Indian gynaecologist (1930–2014)

Padma Shri.Bhuvaraghan Palaniappan (5 November 1930 – 23 March 2014) was an Indian gynecologist. In recognition of his contributions to medicine, Palaniappan received the Padma Shri award from then President of India, Abdul Kalam, on 29 March 2006. In a recent interview Dr. B. Palaniappan presents in a terse fashion what he considers as his major contribution at the national level to the welfare of child-bearing women in the second most populous country of the world and about the powerful influence he had among his students as a role-model; some of his students write to express appreciation from different parts of the world, which expressions he regards as his major accomplishment. Links to the 3 part interview: Part 1 Part 2 Part 3.

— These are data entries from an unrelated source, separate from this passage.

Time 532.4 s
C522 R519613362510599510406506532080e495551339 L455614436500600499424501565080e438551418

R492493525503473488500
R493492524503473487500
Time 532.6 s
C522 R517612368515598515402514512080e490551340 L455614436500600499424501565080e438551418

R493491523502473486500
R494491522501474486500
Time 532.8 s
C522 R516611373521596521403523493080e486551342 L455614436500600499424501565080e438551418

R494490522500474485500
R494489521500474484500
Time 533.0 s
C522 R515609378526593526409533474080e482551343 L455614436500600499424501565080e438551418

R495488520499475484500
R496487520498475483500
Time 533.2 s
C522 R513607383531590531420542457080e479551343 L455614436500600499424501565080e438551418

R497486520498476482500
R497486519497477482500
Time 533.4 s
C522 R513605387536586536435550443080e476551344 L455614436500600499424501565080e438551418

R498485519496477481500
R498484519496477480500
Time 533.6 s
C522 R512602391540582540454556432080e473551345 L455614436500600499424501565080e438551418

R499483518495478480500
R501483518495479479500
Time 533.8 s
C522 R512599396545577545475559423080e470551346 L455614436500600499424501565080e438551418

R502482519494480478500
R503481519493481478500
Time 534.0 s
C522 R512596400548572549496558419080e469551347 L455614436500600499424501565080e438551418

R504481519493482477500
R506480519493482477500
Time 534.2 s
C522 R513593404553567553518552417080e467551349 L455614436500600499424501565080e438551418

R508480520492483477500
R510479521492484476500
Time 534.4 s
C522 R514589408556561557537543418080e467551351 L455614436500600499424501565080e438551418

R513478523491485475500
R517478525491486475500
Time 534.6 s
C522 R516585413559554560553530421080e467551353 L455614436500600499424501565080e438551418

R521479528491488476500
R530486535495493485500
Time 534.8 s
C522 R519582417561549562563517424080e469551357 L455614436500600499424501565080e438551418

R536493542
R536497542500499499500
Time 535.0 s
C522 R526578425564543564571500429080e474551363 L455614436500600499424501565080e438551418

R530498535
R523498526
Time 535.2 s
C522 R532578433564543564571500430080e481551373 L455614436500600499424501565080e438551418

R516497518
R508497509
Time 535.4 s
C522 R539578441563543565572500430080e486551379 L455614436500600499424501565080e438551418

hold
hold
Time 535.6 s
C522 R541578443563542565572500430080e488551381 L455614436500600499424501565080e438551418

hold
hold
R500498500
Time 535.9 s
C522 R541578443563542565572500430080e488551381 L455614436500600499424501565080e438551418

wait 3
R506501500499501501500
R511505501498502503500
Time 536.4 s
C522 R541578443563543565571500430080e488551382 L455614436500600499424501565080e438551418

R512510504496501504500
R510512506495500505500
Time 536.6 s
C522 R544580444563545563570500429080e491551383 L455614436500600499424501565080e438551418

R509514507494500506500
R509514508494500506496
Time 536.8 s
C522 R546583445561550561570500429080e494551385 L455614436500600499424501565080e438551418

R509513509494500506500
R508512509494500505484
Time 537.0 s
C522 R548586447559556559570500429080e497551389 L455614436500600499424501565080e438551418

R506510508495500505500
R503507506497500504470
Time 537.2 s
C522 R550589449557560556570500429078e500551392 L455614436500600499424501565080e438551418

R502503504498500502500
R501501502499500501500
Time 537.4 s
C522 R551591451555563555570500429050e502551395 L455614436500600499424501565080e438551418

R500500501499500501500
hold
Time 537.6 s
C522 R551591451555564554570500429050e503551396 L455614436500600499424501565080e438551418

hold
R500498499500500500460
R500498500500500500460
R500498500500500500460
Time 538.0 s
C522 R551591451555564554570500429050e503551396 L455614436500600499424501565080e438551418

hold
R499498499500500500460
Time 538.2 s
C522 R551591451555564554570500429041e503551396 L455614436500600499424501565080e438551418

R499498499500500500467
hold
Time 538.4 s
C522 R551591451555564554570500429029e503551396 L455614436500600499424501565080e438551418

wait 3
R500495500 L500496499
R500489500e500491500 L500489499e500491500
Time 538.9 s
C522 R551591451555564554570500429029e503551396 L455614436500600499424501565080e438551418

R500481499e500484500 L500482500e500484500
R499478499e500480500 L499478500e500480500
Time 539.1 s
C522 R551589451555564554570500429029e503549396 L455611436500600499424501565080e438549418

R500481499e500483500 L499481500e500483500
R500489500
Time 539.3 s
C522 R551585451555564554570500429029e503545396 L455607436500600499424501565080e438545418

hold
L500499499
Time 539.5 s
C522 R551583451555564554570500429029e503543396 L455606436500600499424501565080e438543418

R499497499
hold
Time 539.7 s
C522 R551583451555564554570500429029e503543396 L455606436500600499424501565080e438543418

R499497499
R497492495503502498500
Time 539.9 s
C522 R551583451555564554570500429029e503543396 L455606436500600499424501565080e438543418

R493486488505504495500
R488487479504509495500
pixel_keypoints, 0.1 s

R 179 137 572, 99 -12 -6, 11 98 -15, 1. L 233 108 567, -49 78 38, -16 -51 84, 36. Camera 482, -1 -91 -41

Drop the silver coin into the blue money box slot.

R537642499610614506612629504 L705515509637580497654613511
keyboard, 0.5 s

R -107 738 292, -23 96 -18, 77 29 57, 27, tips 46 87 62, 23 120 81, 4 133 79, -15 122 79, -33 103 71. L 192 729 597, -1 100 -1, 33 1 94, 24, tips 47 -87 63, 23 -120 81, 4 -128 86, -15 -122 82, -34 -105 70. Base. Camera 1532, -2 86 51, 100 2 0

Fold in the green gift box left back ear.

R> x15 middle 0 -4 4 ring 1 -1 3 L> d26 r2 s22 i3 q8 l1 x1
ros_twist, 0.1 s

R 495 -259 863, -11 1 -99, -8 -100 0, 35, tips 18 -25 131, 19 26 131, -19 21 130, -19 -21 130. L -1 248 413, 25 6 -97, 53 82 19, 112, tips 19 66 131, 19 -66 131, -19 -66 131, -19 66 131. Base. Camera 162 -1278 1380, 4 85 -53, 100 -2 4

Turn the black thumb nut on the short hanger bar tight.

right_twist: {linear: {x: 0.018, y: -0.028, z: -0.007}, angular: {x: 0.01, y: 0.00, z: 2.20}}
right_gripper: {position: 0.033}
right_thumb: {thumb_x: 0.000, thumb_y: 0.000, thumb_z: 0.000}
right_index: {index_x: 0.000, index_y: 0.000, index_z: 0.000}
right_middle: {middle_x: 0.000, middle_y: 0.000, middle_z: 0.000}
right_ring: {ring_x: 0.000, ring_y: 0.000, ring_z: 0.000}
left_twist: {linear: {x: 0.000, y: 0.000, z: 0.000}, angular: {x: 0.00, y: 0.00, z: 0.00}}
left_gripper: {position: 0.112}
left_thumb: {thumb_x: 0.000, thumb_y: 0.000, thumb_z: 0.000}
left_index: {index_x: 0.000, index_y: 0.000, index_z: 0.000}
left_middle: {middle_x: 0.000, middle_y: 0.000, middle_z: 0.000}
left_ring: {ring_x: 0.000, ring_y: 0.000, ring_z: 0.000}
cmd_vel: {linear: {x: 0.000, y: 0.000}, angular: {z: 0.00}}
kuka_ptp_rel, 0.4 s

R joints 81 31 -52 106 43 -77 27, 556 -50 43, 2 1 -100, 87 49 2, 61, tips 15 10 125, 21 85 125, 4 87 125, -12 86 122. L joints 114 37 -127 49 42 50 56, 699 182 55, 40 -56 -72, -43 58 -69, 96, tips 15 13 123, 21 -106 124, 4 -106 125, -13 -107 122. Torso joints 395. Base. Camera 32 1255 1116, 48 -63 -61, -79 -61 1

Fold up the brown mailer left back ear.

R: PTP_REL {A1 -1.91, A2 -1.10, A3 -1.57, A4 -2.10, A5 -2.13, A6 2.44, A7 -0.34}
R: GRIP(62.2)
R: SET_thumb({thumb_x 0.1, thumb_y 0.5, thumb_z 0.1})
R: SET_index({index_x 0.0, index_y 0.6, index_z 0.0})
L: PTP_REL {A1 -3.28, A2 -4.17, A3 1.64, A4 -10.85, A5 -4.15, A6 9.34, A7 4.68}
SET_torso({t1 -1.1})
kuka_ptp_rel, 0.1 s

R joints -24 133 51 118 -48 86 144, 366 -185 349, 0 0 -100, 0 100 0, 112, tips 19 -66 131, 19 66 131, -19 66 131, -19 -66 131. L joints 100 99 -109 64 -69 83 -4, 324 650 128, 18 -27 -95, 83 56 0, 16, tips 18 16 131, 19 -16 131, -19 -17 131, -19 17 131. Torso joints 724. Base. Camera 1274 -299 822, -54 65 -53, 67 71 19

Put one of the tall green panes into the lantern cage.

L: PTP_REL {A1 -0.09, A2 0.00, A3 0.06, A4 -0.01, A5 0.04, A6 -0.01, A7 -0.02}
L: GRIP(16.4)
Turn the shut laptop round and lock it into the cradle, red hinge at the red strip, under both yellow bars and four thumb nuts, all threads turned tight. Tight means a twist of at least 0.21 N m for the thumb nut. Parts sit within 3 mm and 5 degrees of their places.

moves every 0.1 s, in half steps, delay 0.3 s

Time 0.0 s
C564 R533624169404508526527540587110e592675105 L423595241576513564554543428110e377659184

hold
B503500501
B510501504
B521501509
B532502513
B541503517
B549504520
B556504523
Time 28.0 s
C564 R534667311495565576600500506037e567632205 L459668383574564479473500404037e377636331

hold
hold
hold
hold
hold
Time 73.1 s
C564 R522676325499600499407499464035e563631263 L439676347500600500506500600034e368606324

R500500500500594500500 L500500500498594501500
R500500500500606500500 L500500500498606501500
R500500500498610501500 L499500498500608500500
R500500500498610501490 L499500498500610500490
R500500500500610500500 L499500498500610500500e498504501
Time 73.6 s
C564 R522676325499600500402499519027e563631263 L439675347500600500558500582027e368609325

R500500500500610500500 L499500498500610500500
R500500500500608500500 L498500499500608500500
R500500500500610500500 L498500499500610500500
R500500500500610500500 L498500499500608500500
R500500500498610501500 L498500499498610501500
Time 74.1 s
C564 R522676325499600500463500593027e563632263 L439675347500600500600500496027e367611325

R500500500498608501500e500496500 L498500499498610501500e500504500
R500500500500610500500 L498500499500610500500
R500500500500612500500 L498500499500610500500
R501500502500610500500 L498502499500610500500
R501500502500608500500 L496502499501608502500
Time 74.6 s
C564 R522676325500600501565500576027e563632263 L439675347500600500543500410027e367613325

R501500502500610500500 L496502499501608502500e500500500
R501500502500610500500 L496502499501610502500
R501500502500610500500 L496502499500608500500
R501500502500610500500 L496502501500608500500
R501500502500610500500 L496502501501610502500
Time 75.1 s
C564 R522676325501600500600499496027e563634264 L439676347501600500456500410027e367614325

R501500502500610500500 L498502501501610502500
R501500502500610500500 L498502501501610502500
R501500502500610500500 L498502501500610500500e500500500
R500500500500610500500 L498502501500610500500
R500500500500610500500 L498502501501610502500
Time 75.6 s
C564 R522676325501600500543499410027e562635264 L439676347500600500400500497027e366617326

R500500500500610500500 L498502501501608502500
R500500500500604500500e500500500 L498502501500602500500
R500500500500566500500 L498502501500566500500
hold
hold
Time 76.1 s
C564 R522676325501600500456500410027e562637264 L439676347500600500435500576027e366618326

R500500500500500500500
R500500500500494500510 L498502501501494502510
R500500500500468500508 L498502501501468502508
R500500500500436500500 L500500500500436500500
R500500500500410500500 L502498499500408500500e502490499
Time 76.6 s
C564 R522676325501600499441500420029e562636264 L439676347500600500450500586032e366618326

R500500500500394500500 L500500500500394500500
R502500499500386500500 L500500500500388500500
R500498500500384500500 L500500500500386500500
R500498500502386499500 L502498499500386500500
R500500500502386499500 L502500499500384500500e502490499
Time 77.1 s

As the President of The Obstetric and Gynaecological Society of Southern India (OGSSI) during 1983 Dr. BPL organized the All India Congress of the Obstetricians and Gynecologists at Chennai.
Palaniappan was a Fellow of the National Academy of Medical Sciences.
Palaniappan was the first Director of the Center of Excellence a Microsurgical Unit which was created on 24 June 1987 at Kilpauk Medical College and Hospital, Chennai which performed microsurgical tubal recanalisation which was very much beneficial to unfortunate loss of the child subsequent to sterilization and in infertile women including later benefited Tsunami victims. He was also honoured by the prestigious BC Roy Award by the Medical Council of India.